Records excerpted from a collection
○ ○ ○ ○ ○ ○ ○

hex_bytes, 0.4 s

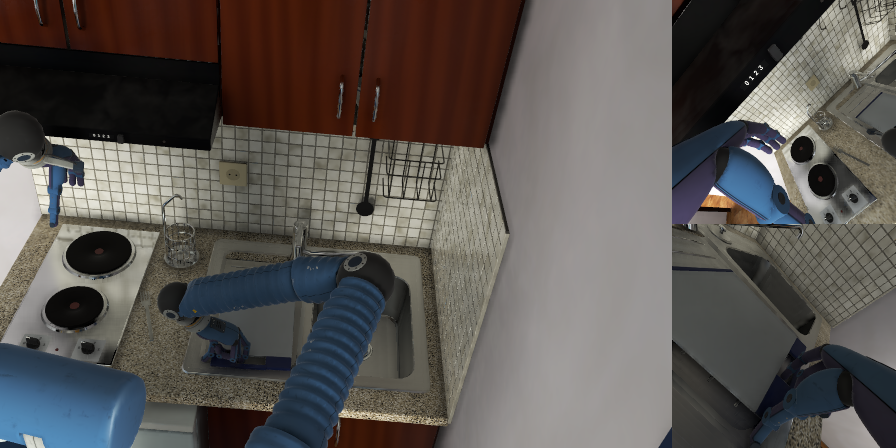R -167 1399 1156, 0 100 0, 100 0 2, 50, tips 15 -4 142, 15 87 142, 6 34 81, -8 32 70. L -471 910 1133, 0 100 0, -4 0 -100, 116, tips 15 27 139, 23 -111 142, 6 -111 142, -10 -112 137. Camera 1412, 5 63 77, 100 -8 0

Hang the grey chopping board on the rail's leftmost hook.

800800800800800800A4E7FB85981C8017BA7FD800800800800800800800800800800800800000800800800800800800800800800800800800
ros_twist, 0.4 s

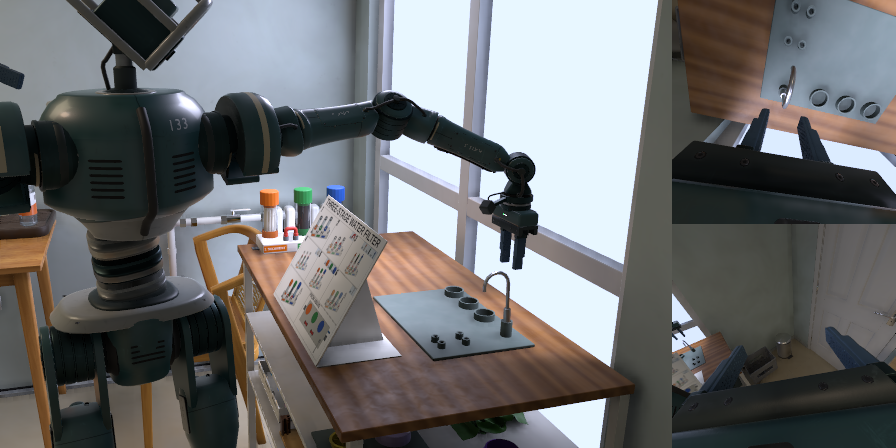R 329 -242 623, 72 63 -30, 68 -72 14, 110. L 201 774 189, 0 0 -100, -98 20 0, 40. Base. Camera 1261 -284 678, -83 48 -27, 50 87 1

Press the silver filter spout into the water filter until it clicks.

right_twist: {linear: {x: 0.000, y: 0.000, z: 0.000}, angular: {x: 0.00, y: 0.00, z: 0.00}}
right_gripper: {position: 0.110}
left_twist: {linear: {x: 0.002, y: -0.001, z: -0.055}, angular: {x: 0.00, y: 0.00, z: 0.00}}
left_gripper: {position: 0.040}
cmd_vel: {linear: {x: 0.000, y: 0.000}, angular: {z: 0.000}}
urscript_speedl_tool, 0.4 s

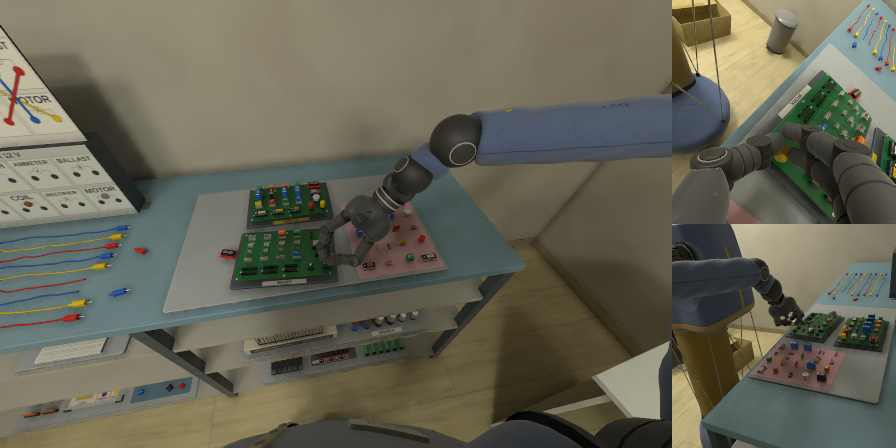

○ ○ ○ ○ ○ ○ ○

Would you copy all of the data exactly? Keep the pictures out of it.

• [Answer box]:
hex_bytes, 0.4 s

R -167 1399 1156, 0 100 0, 100 0 2, 50, tips 15 -4 142, 15 87 142, 6 34 81, -8 32 70. L -471 910 1133, 0 100 0, -4 0 -100, 116, tips 15 27 139, 23 -111 142, 6 -111 142, -10 -112 137. Camera 1412, 5 63 77, 100 -8 0

Hang the grey chopping board on the rail's leftmost hook.

800800800800800800A4E7FB85981C8017BA7FD800800800800800800800800800800800800000800800800800800800800800800800800800
ros_twist, 0.4 s

R 329 -242 623, 72 63 -30, 68 -72 14, 110. L 201 774 189, 0 0 -100, -98 20 0, 40. Base. Camera 1261 -284 678, -83 48 -27, 50 87 1

Press the silver filter spout into the water filter until it clicks.

right_twist: {linear: {x: 0.000, y: 0.000, z: 0.000}, angular: {x: 0.00, y: 0.00, z: 0.00}}
right_gripper: {position: 0.110}
left_twist: {linear: {x: 0.002, y: -0.001, z: -0.055}, angular: {x: 0.00, y: 0.00, z: 0.00}}
left_gripper: {position: 0.040}
cmd_vel: {linear: {x: 0.000, y: 0.000}, angular: {z: 0.000}}
urscript_speedl_tool, 0.4 s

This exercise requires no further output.